Numerous tools are available to graph utilization data, but my personal favorite is Orca. Orca can graph arbitrary data, and is a perfect fit for generating JVM performance graphs. Configuring Orca to generate JVM performance graphs is a snap. To begin, you will first need to enable the Java SNMP agent. To enable the agent, you can add the “-Dcom.sun.management.snmp.interface” (interface to bind to), “-Dcom.sun.management.snmp.port” (use a different SNMP port other that the default, port 161), “-Dcom.sun.management.snmp.acl” (use ACLs to limit who can read and write to the server) and ” -Dcom.sun.management.snmp.acl.file” (ACL file to use) options to the java command line:

$ java -Dcom.sun.management.snmp.interface=192.168.1.10 \
        -Dcom.sun.management.snmp.port=8161 \
        -Dcom.sun.management.snmp.acl=true \
        -Dcom.sun.management.snmp.acl.file=/usr/java/jre/lib/management/snmp.acl …

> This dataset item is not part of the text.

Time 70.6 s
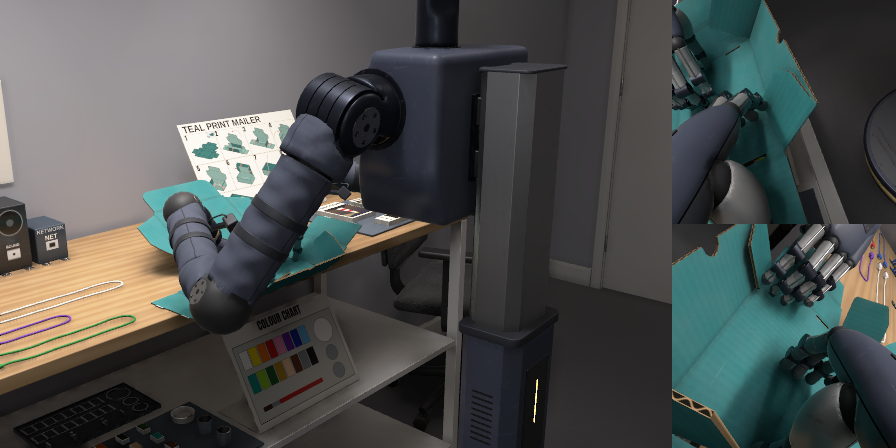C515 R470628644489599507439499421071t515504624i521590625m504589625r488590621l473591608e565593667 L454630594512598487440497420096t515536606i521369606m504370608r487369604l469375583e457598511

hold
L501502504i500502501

The $JAVA_HOME/jre/lib/management/ directory contains a sample SNMP ACL file (aptly named snmp.acl.template) that can be tailored to fit your site’s security policy (if you use the default locations, you do not need to specify the last two parameters). After the SNMP agent is enabled, you can run jvmstats.pl from cron to collect statistics at specific intervals. Each time Jvmstats.pl runs, it will write the current values of the Java agent’s performance counters (e.g., number of active threads, time spent performing garbage collection, etc.) to the file pased to the “-f” option, and will add a header to the file if it doesn’t exist.

The example below show how jvmstats.pl can be used to connect to server foo.prefetch.net on UDP port 8161, collect the current set of JVM statistics, and write these statistics to a file (the file name should match up with the regex used in the Orca find_files configuration stanza):

$ jvmstats.pl -s foo.prefetch.net -p 8161 -c public
        -f /home/matty/java/jvmstats/server1_myappjvm/javallator-2007-11-05

$ cat /home/matty/java/jvmstats/server1_myappjvm/javallator-2007-11-05

TIMESTAMP JVMUPTIME JITTIME THREADSTOTAL THREADSACTIVE CLASSLOADS CLASSUNLOADS \
NGGCEVENTS OLDGCEVENTS NGGCTIME OLDGCTIME OBJECTFINALIZATION HEAPCOMMITTED \
HEAPUSED NONHEAPCOMMITTED NONHEAPUSED
1194308951 218176652 735 308464 10 1348 0 380934 0 5309065 0 0 \
266797056 165481912 19136512 7156344

After a few samples are taken, the orca utility can be run with the javallator.cfg configuration file to graph the data collected above (if you haven’t used Orca before, you can peruse my monitoring LDAP article to see how to configure it). This will result in a set of graphs that look similar to the samples posted to my website. I really dig Java, and having historical performance graphs handy sure makes performance analysis a whole lot easier!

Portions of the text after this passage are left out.